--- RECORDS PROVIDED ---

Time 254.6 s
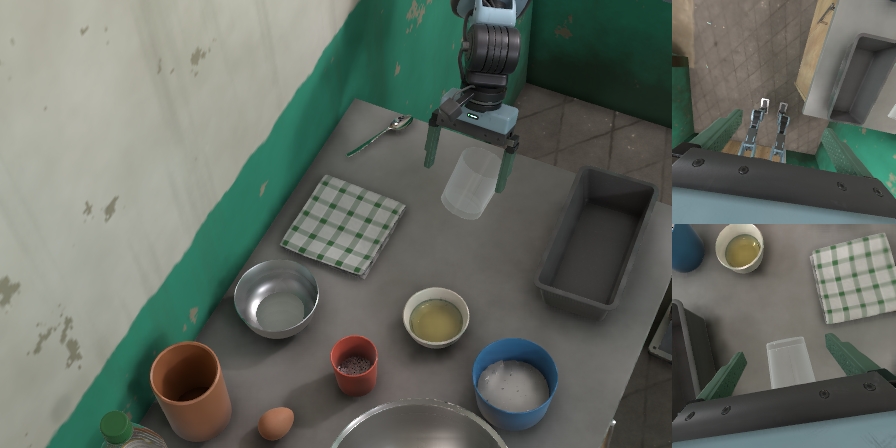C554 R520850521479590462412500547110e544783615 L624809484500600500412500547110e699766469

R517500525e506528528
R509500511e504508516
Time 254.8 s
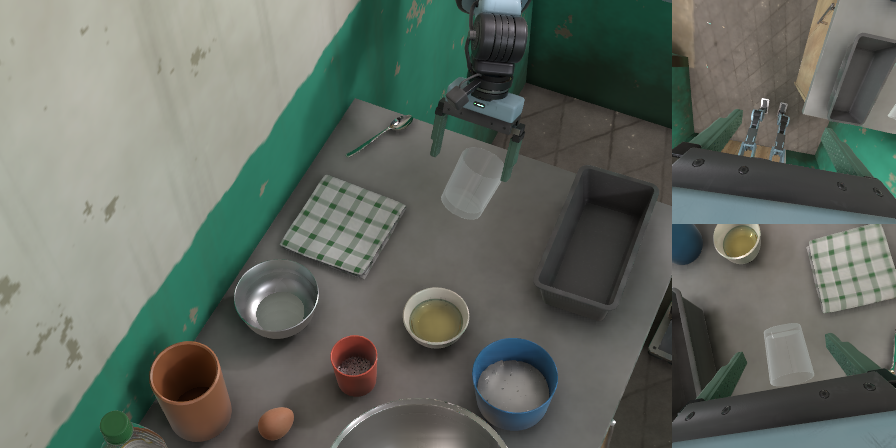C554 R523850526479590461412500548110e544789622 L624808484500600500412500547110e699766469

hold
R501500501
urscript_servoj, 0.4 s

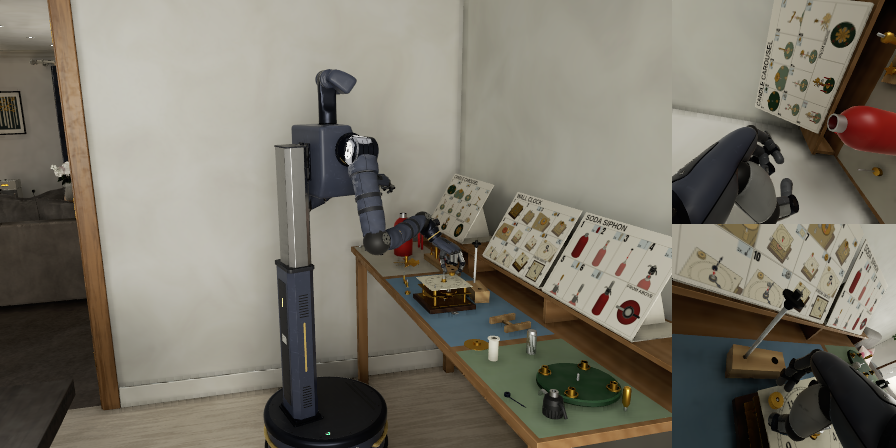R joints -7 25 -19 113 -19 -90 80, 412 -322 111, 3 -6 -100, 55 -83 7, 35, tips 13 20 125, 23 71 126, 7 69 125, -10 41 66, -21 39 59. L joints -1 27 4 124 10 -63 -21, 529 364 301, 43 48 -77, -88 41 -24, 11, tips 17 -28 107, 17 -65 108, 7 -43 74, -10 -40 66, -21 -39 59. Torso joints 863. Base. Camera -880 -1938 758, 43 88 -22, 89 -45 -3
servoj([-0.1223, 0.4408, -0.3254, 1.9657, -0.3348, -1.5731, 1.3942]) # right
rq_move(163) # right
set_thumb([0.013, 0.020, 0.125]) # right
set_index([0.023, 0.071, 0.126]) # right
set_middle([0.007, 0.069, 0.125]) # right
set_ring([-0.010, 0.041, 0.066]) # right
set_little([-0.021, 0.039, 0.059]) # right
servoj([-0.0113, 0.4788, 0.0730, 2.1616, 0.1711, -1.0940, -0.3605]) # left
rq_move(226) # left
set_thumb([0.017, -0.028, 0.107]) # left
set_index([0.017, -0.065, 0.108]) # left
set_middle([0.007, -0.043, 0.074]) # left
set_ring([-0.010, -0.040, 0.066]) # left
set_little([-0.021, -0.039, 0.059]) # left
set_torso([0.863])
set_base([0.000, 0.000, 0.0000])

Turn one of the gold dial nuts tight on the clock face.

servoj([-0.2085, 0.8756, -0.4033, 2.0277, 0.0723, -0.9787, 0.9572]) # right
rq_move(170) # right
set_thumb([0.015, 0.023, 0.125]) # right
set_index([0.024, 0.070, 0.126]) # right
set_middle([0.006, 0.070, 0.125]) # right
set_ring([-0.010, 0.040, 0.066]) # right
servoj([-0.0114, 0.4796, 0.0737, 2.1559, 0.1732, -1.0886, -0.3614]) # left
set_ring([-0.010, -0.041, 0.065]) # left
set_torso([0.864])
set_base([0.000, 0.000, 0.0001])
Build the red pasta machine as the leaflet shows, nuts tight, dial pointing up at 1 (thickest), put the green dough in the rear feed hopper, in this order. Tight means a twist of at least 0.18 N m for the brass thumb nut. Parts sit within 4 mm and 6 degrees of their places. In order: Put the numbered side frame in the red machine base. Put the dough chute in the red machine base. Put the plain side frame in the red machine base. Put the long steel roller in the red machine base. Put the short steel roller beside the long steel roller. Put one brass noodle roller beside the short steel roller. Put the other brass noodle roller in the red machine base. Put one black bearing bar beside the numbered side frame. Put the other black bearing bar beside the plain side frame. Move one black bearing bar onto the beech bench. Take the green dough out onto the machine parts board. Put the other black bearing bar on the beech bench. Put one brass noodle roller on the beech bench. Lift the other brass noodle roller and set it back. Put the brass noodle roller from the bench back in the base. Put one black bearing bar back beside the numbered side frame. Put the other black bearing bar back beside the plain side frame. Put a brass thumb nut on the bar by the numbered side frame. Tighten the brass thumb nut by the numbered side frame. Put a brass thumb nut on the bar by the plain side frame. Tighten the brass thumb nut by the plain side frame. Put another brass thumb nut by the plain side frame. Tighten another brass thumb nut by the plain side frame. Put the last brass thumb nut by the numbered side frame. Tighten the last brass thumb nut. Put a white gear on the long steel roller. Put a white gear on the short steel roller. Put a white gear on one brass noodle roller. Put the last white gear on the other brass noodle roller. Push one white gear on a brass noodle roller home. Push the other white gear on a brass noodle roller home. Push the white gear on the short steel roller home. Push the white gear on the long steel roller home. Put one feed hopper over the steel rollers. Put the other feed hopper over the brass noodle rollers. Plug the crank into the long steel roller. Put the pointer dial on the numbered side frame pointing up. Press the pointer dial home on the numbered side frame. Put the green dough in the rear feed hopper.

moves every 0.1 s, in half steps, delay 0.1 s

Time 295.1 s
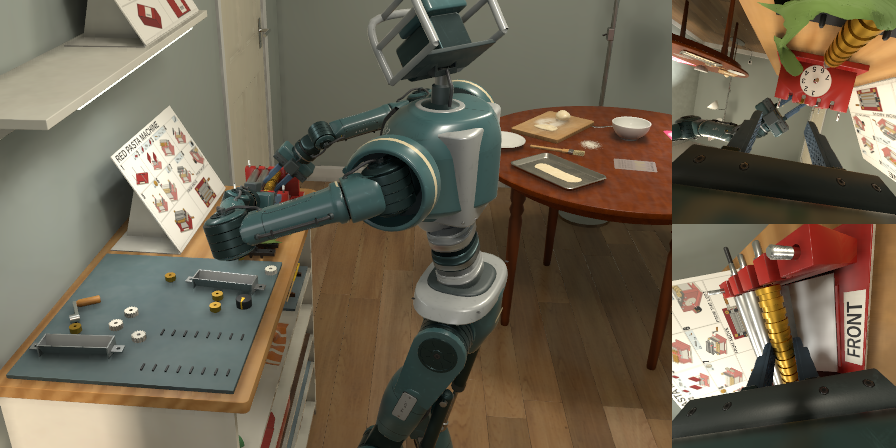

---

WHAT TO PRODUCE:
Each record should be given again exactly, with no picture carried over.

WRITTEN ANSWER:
Time 254.6 s
C554 R520850521479590462412500547110e544783615 L624809484500600500412500547110e699766469

R517500525e506528528
R509500511e504508516
Time 254.8 s
C554 R523850526479590461412500548110e544789622 L624808484500600500412500547110e699766469

hold
R501500501
urscript_servoj, 0.4 s

R joints -7 25 -19 113 -19 -90 80, 412 -322 111, 3 -6 -100, 55 -83 7, 35, tips 13 20 125, 23 71 126, 7 69 125, -10 41 66, -21 39 59. L joints -1 27 4 124 10 -63 -21, 529 364 301, 43 48 -77, -88 41 -24, 11, tips 17 -28 107, 17 -65 108, 7 -43 74, -10 -40 66, -21 -39 59. Torso joints 863. Base. Camera -880 -1938 758, 43 88 -22, 89 -45 -3
servoj([-0.1223, 0.4408, -0.3254, 1.9657, -0.3348, -1.5731, 1.3942]) # right
rq_move(163) # right
set_thumb([0.013, 0.020, 0.125]) # right
set_index([0.023, 0.071, 0.126]) # right
set_middle([0.007, 0.069, 0.125]) # right
set_ring([-0.010, 0.041, 0.066]) # right
set_little([-0.021, 0.039, 0.059]) # right
servoj([-0.0113, 0.4788, 0.0730, 2.1616, 0.1711, -1.0940, -0.3605]) # left
rq_move(226) # left
set_thumb([0.017, -0.028, 0.107]) # left
set_index([0.017, -0.065, 0.108]) # left
set_middle([0.007, -0.043, 0.074]) # left
set_ring([-0.010, -0.040, 0.066]) # left
set_little([-0.021, -0.039, 0.059]) # left
set_torso([0.863])
set_base([0.000, 0.000, 0.0000])

Turn one of the gold dial nuts tight on the clock face.

servoj([-0.2085, 0.8756, -0.4033, 2.0277, 0.0723, -0.9787, 0.9572]) # right
rq_move(170) # right
set_thumb([0.015, 0.023, 0.125]) # right
set_index([0.024, 0.070, 0.126]) # right
set_middle([0.006, 0.070, 0.125]) # right
set_ring([-0.010, 0.040, 0.066]) # right
servoj([-0.0114, 0.4796, 0.0737, 2.1559, 0.1732, -1.0886, -0.3614]) # left
set_ring([-0.010, -0.041, 0.065]) # left
set_torso([0.864])
set_base([0.000, 0.000, 0.0001])
Build the red pasta machine as the leaflet shows, nuts tight, dial pointing up at 1 (thickest), put the green dough in the rear feed hopper, in this order. Tight means a twist of at least 0.18 N m for the brass thumb nut. Parts sit within 4 mm and 6 degrees of their places. In order: Put the numbered side frame in the red machine base. Put the dough chute in the red machine base. Put the plain side frame in the red machine base. Put the long steel roller in the red machine base. Put the short steel roller beside the long steel roller. Put one brass noodle roller beside the short steel roller. Put the other brass noodle roller in the red machine base. Put one black bearing bar beside the numbered side frame. Put the other black bearing bar beside the plain side frame. Move one black bearing bar onto the beech bench. Take the green dough out onto the machine parts board. Put the other black bearing bar on the beech bench. Put one brass noodle roller on the beech bench. Lift the other brass noodle roller and set it back. Put the brass noodle roller from the bench back in the base. Put one black bearing bar back beside the numbered side frame. Put the other black bearing bar back beside the plain side frame. Put a brass thumb nut on the bar by the numbered side frame. Tighten the brass thumb nut by the numbered side frame. Put a brass thumb nut on the bar by the plain side frame. Tighten the brass thumb nut by the plain side frame. Put another brass thumb nut by the plain side frame. Tighten another brass thumb nut by the plain side frame. Put the last brass thumb nut by the numbered side frame. Tighten the last brass thumb nut. Put a white gear on the long steel roller. Put a white gear on the short steel roller. Put a white gear on one brass noodle roller. Put the last white gear on the other brass noodle roller. Push one white gear on a brass noodle roller home. Push the other white gear on a brass noodle roller home. Push the white gear on the short steel roller home. Push the white gear on the long steel roller home. Put one feed hopper over the steel rollers. Put the other feed hopper over the brass noodle rollers. Plug the crank into the long steel roller. Put the pointer dial on the numbered side frame pointing up. Press the pointer dial home on the numbered side frame. Put the green dough in the rear feed hopper.

moves every 0.1 s, in half steps, delay 0.1 s

Time 295.1 s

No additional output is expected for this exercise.